IQ - Qual sua avaliação da acessibilidade em nosso país? Quais são as perspectivas futuras?

MG - A acessibilidade no país caminha em passos lentos e desarticulados apesar de ter se desenvolvido muito nas últimas duas décadas em função de pressões políticas, avanços tecnológicos e abertura para a informação advinda de outros países. O maior avanço está na conscientização de que a acessibilidade é um direito do cidadão independente de sua condição física. Contudo, há ainda muita resistência na implantação correta de soluções. As perspectivas são positivas se pensarmos que estamos no caminho certo, que já trilhamos muito em "estradas antes desconhecidas".  As perspectivas são negativas se pensarmos que o déficit ambiental para ambientes acessíveis cresce principalmente em função de soluções ruins que segregam os ambientes e discriminam as pessoas conforme sua habilidade em lidar com barreiras ambientais. Considerando-se ainda, o envelhecimento da população mundial e inclusive no Brasil (estimativa de que 1/4 da população brasileira terá idade acima de 60 anos em 2050), o impacto é ainda mais grave.

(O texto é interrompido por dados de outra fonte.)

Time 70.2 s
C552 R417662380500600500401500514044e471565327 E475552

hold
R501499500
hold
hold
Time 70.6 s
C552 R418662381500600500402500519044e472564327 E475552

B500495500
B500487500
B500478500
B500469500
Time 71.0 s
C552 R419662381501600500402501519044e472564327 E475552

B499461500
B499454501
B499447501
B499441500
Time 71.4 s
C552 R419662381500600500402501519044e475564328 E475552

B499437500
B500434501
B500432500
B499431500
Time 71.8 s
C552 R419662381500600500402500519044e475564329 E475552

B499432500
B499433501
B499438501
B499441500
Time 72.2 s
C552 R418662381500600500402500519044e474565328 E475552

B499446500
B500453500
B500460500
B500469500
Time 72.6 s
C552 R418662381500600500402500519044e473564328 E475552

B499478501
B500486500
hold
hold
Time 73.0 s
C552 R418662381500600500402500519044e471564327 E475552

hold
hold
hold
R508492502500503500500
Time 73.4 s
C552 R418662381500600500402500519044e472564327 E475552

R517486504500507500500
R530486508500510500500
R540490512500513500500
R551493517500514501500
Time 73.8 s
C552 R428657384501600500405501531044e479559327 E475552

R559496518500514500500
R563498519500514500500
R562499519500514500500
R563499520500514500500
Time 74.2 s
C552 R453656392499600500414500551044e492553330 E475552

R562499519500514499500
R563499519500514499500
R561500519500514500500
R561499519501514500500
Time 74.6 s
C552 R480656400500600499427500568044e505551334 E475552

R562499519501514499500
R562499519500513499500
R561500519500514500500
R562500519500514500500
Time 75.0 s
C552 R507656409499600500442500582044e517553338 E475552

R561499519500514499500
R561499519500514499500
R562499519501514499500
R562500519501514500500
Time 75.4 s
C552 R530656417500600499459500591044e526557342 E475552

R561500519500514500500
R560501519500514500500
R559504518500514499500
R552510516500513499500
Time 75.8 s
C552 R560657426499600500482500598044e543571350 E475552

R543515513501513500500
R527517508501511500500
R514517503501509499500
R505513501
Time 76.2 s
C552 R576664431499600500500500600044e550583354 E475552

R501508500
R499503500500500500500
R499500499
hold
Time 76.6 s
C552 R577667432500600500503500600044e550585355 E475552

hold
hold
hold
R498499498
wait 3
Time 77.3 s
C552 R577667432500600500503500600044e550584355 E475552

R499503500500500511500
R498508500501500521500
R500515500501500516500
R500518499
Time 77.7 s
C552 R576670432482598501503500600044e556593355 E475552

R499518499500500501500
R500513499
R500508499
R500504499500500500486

IQ - O que precisa ser mudado?

MG - É preciso que as pessoas como um todo passem a olhar o espaço que ocupam de modo mais holístico, isto é, de modo a perceber que serão idosos um dia e que, para viverem com plenitude, energia e iguais oportunidades de sucesso, terão que investir em ambientes, sistemas e estruturas que acolham as diferenças, valorizem o poder de escolha, e permitam a todos ter uma vida ativa, mais consciente e participativa. Se os estudos da acessibilidade nos permitem conhecer melhor os problemas de pessoas com mobilidade reduzida, isto deve servir de referência para que os erros cometidos no passado não se prolonguem e não sirvam para impedir seres humanos de atingirem seu potencial.